Test the context window

Start a conversation with an AI. Tell it your name and one unusual fact about yourself. Have a normal 10-message conversation on a completely different topic. Then ask: "What do you remember about me from the start of this conversation?"

Notice whether it remembered, what it recalled accurately, and what it got wrong or fabricated.

2

Test temperature variation

Ask the same creative prompt three times in fresh conversations: "Write the opening sentence of a short story about someone discovering something unexpected."

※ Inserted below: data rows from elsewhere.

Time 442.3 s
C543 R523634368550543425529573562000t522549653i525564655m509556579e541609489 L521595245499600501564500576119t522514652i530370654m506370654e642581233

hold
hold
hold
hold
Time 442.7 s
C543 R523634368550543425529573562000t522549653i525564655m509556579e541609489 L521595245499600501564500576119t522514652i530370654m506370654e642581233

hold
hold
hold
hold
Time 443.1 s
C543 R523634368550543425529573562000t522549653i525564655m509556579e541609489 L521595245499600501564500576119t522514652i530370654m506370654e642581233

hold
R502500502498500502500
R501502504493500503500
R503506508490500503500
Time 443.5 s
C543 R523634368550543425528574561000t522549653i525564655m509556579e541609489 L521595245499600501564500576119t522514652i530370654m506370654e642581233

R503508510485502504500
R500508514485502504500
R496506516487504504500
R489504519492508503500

Compare the three sentences. They'll differ in structure, tone, and word choice — even though the instruction was identical. This is temperature in action.

💡

These aren't tests to catch AI doing something wrong. They're calibration exercises — building your intuition for how AI memory and variation actually work so you can design better prompts.

Hands-On Exercise

Test the boundaries of AI memory

ClaudeChatGPTGemini

This exercise has two parts — both are quick and revealing.

Part 1 — Test the context window

Start a new conversation. Tell the AI your name and one unusual specific fact about yourself. Have a normal 10-message conversation on a completely different topic. Then ask: "What do you remember about me from the start of this conversation?"

Notice whether it remembered, what it recalled accurately, and what it got wrong or invented.

Part 2 — Test temperature

Ask the AI: "Write the opening sentence of a short story about someone discovering something unexpected." Run this exact prompt three times (start fresh each time). Compare the three results.

Are they similar? Different? What varies — word choices, structure, tone?

The goal is to build intuition through experience, not to catch the AI doing something wrong.
Active Recall

Before moving on — close this lesson and answer these from memory. Then come back and check. Testing yourself (not re-reading) is how this sticks.

1 What is a context window, and what happens to earlier parts of a conversation when the context window fills up?
2 Why does the same prompt sometimes produce different results when you run it twice? What mechanism is responsible?
3 A colleague sends you an AI-generated research summary with five specific statistics cited. What should you do before using those statistics in a presentation, and why?
Reflection
💭

Think of a time AI surprised you — either with something impressively good or unexpectedly wrong. Now that you understand tokens, context windows, and temperature: can you explain what probably happened? How does having a mechanical explanation for AI behavior change how you relate to it?

Key Takeaway

AI processes text in tokens, operates only within the current context window, and samples outputs probabilistically. There is no verification step — the model generates plausible-sounding text regardless of accuracy. Understanding these mechanics turns AI surprises into predictable patterns.